In the context of online experimentation and A/B testing, the false discovery rate is the proportion of statistically significant results which are false positives. Or to write it algebraically:
FDR = N_falsely_significant / N_significant
N_falsely_significant is the number of statistically significant metrics which were not truly impacted (false positives) and
N_significant is the total number of metrics which were deemed statistically significant.
For example, if you see 10 statistically significant metrics in your experiment and you happen to know that 1 of those 10 significant metrics was a false positive and wasn’t really impacted, that gives you a false discovery rate of 10% (1 out of 10). In this way the FDR only depends on the statistically significant metrics, it doesn’t matter if there was 1 or 1000 other statistically inconclusive metrics in the example above, the FDR would still be 10%.

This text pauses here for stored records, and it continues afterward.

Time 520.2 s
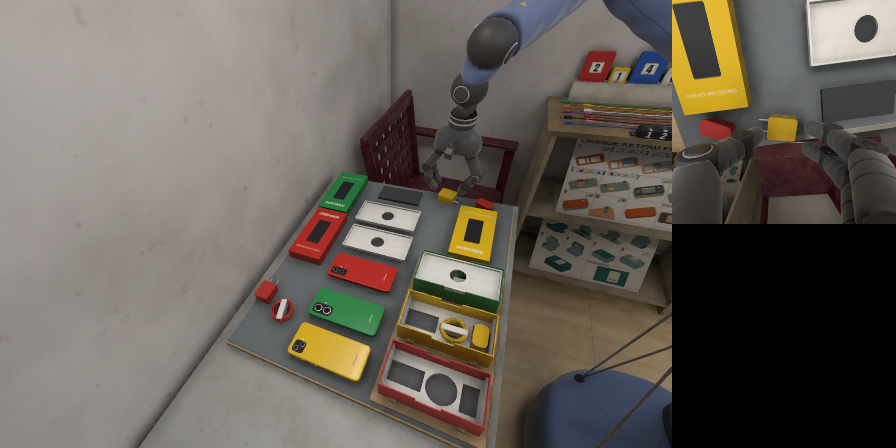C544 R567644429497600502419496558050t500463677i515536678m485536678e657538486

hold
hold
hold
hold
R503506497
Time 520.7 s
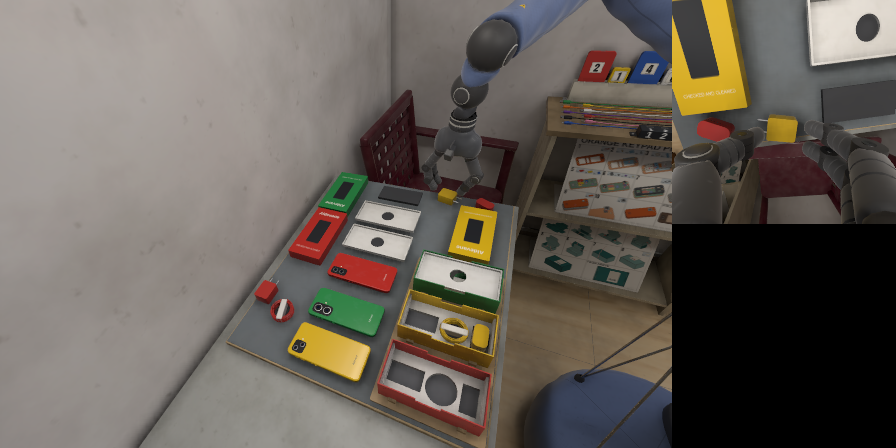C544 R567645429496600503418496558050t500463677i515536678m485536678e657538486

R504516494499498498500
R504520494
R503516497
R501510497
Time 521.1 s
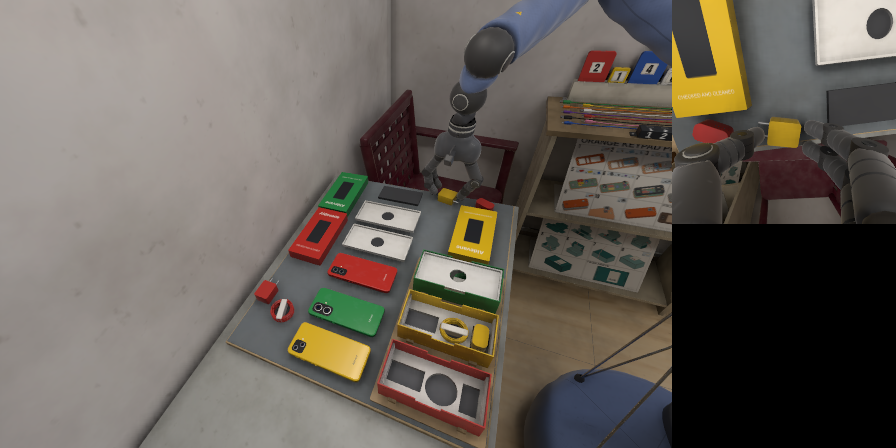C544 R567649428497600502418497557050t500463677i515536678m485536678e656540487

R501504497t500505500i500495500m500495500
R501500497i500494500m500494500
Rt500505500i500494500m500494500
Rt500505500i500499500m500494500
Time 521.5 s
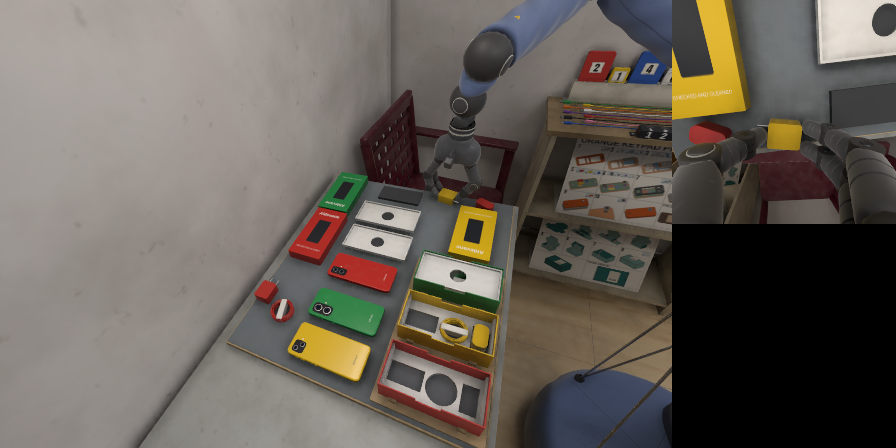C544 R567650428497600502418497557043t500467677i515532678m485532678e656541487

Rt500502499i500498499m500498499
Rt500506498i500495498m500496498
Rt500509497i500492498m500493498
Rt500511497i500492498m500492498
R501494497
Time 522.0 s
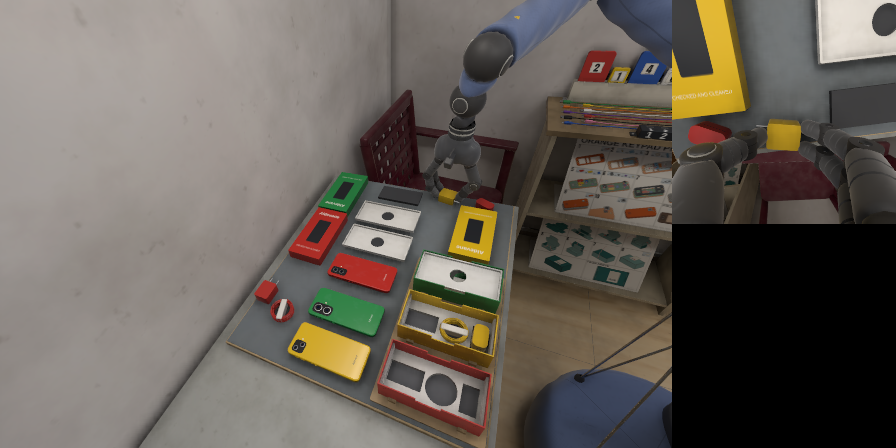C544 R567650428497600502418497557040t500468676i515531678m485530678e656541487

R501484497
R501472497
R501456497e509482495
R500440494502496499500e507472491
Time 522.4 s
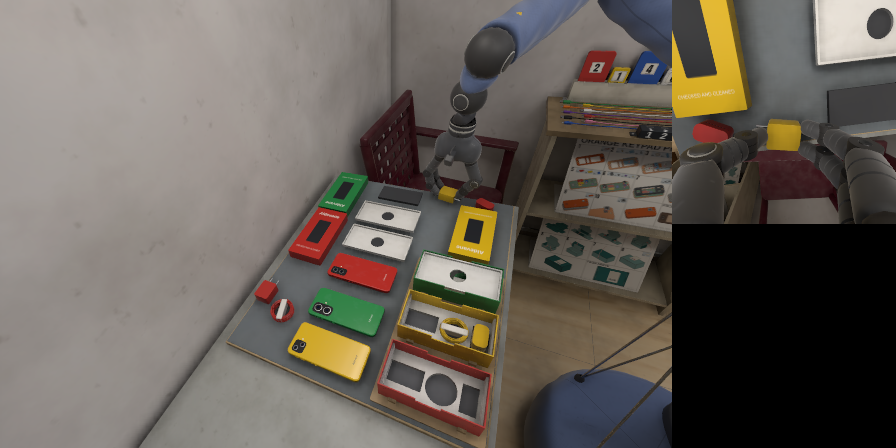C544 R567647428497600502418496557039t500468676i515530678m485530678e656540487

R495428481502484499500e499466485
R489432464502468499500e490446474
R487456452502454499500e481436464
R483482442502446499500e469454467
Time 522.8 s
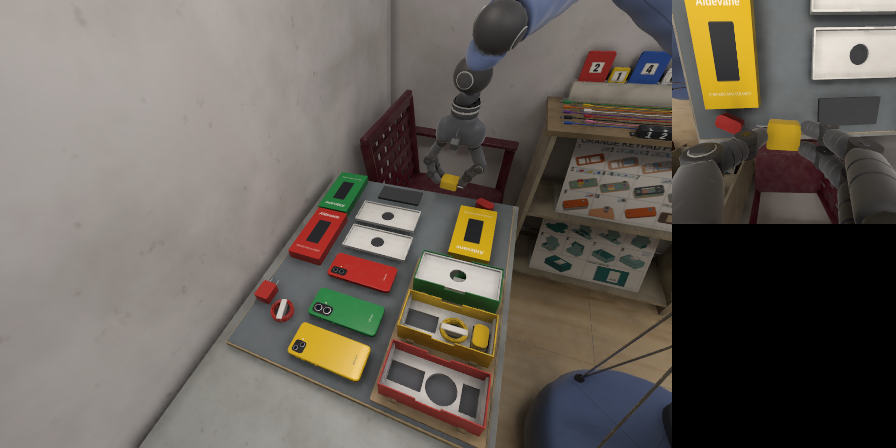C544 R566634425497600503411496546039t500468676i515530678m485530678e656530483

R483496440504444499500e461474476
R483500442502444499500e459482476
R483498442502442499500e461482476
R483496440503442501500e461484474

Other Measures of Accuracy
Another common measure of the accuracy of a test is the False Positive Rate (FPR). This is the probability that a null hypothesis will be rejected when it was in fact true. In other words, it is the chance that a given metric, which is not impacted at all by your experiment, will show a statistically significant impact.
The important distinction between the false positive rate and the false discovery rate is that the false positive rate applies to each metric individually, i.e. each non-impacted metric may have 5% chance of showing a false positive result, whereas the false discovery rate looks at all hypotheses that are being tested together as one set.
The Family Wise Error Rate (FWER) is another measure of accuracy for tests with multiple hypotheses. It can be thought of as a way of extending the false positive rate to apply to situations where multiple things are being tested. The FWER is defined as the probability of seeing at least one false positive out of all the hypotheses you are testing. The FWER can increase dramatically as you begin to test more metrics. For example, if you test 100 metrics and each has a false positive rate of 5% (as would be the case if you use a typical 95% confidence or 0.05 p-value threshold), the chance that at least one of those metrics would be statistically significant is over 99%, even if there was no true impact whatsoever to any of the metrics.
When you are testing only one hypothesis (ex: a test with only one metric) these three measures will all be equivalent to each other. However it is when multiple hypotheses are being tested that they differ; in these situations the false discovery rate can be a very useful measure of the accuracy as it takes into account the number of hypotheses being tested, yet is far less conservative than the FWER.
The false discovery rate is a popular way of measuring accuracy because it reflects how experimenters make decisions. It is (usually) only the significant results — the discoveries — which are acted upon. Hence it can be very valuable to know the confidence with which you can report on those discoveries. For example, if you have a false discovery rate of 5%, this is equivalent to saying that there is only 5% chance, on average, that a statistically significant metric was not truly impacted. If you know your false discovery rate is 5%, you can rest assured that 95% of all the statistically significant metrics you see reflect a true underlying impact.
Controlling the False Discovery Rate
As well as simply measuring the accuracy of a test, there are ways to control and limit the accuracy to the desired rate through the experimental design. The false-positive rate can easily be controlled by adjusting the significance threshold that is used to determine statistical significance. Controlling the false discovery rate is more complex as it depends upon the results, which cannot be known in advance. However, there are statistical techniques, such as the Benjamini Hochberg Correction, which can be applied to your results to ensure that the false discovery rate is no larger than your desired level.